Panoramicamente, o inicio desse debate se deu com a exposição feita por Medina de uma
crise da educação física e a necessidade de buscar uma identidade a ela. A primeira saída
apresentada, por Cunha, foi a substituição do nome educação física por ciência da motricidade
humana dando-lhe esse status científico. Outra contribuição importante foi a de Go Tani,
sinalizando pela “pobre” produção acadêmico-científica escolar. Após essas considerações, iniciouse um momento de formulações de propostas pedagógicas em educação física. Daólio e João Batista
Freire, o primeiro baseando-se na antropologia e o segundo as teorias construtivistas, criaram
concepções e finalidades “culturais” de educação física. O Coletivo de Autores foram os primeiros
a formularem uma teoria completa, ou seja, por uma superação da sociedade capitalista criaram
desde um conceito e objetivos para a prática da educação física até formas avaliativas e distribuição
do ensino na escola. Kunz, por outro lado, elaborou uma teoria comunicativa de transformaçãodidática das formas de ensino da educação física na escola por meio do esporte. (Caparroz, 2007;
Bracht, 1999; Darido, 2001; Assis, 2001).

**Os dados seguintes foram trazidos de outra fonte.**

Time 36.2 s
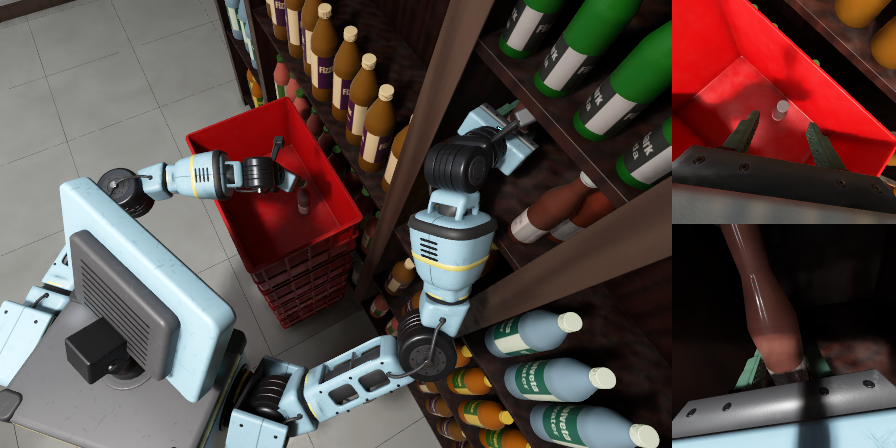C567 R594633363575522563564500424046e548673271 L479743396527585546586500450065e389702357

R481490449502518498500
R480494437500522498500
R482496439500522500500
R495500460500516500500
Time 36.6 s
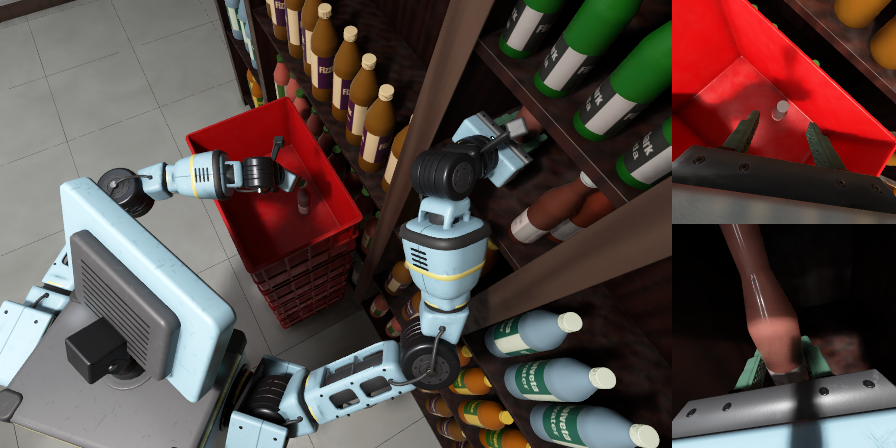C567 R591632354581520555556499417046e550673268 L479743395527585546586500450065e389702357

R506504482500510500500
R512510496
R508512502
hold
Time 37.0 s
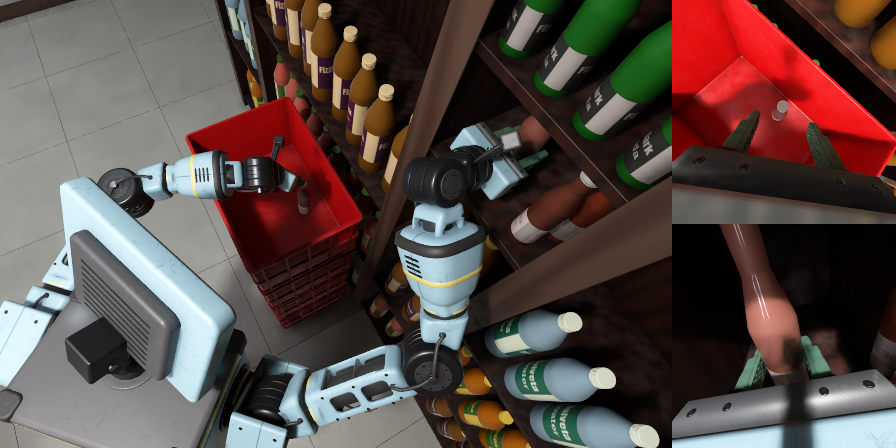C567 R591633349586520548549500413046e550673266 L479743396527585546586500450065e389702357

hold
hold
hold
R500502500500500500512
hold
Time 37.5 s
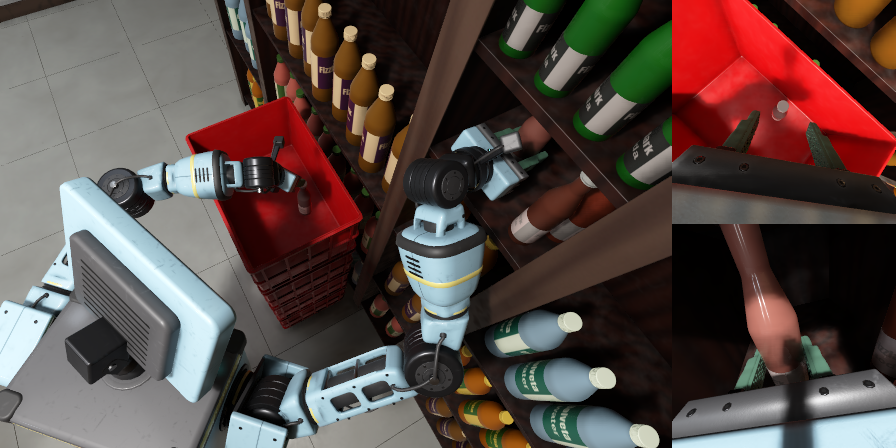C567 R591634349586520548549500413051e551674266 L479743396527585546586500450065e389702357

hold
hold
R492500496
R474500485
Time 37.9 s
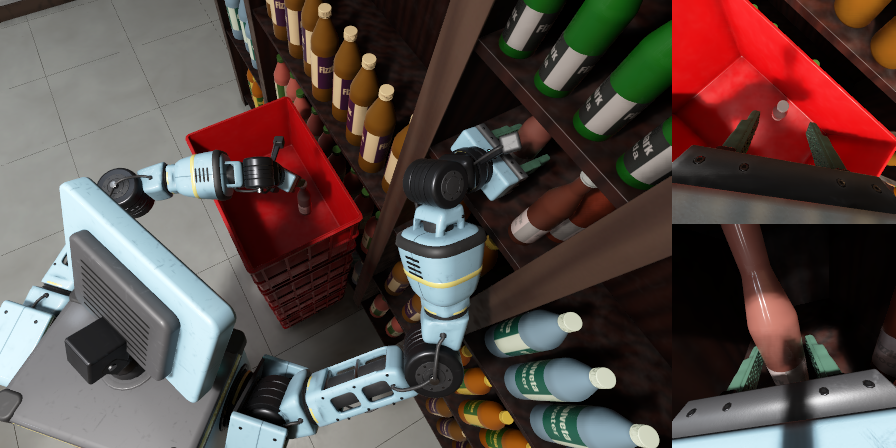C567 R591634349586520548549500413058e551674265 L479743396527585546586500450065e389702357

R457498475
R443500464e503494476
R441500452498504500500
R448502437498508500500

Após a maciça produção intelectual não se vislumbrou uma transformação de fato da
educação física, porém as lições ficaram. O legado desse momento vanguardista foi o de expor o
“estrangeirismo” da educação física no Brasil e na escola, expor a estranheza que essa disciplina
causava em relação as demais num contexto geral escolar; penso que diferente, em certa medida do
momento de denúncia pelo qual Caparroz (2007) se refere. A inversão da educação física de prática
5
médica para uma prática pedagógica, conforme discutiu Castellani Filho (1998), sustentou-se até o
processo que a regulamentou e culminou em toda uma incerteza da área, novamente, como
explicitado no inicio do texto. Desse modo, ser professor ou ser médico passou a constituir uma
individualidade dos profissionais da área e o modo de tratamento de um conteúdo na escola, nesse
caso saúde, passa a ser uma questão ética.

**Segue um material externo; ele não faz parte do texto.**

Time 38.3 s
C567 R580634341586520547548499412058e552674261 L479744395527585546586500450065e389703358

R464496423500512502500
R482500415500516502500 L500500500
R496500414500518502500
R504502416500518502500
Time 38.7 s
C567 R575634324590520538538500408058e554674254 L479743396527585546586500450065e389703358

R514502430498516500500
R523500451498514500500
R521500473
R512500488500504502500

Faz-se necessário o debate ético na medida em que esse é balizador da atuação
profissional, portanto, relaciona-se com o tipo de abordagem na sala de aula. Nosso código de ética,
segundo Drumond (2004), está adaptado do código bioético, mais geral da medicina; assim, fica
claro o entendimento de uma educação física medicalizada guiada pela “responsabilidade” de
vigilância constante ou, como disse Soares (2001), no controle da conduta saudável dos alunos.
Entre a educação física como prática médica transplantada no espaço escolar e a educação
física construída na escola, como rigorosamente diferenciou Caparroz (2007), e seguindo pela ética
o trato com o conteúdo, recorro a proposta de Assis (2001) de reinventar o esporte na escola como
forma de reinventar a própria educação física, porém lançando mão do conteúdo saúde: a idéia é
produzir junto aos alunos novos significados e novos sentidos para a relação educação física-saúde,
substituindo a solução médica pela problematização dessa relação enquanto um tema de aula. Nesse
sentido, assumindo posicionamento de uma ampliação do conceito ético aos professores da
educação física, que conte além das ciências biológicas e médicas a filosofia, o direito, a
antropologia, a ciência política, a teologia, a comunicação, a sociologia, a economia, a história.
Enfim: uma ética multidisciplinar em que a prática do professor de educação física não mais seja a
de remediar, solucionar medicamente; mas uma produção científica conceitual dialética.
CONSIDERAÇÕES FINAIS
Vimos, ao longo do texto, que a relação educação física-saúde é inerente a essa prática e
que os paradoxos dela atravessaram os tempos culminando numa crise de identidade que foi
suprida, teoricamente, por proposições que objetivavam a construção de uma pedagogia crítica da
educação física por meio de métodos didáticos de transformação e/ou reinvenção dos conteúdos, no
espaço escolar.
Diante disso, é necessário repensar essa relação não mais como uma forma medicalizada
das atividades e jogos primitivos, da forma de treinamento de movimentos e gestos, mas,
contrariando, compreendê-la como um problema pedagógico que, na escola, adquiri o formato de
tema de pesquisa e produção científica-escolar; assim, faz-se necessário assumir outro preceito
ético, que não seja médico, mas multidisciplinar.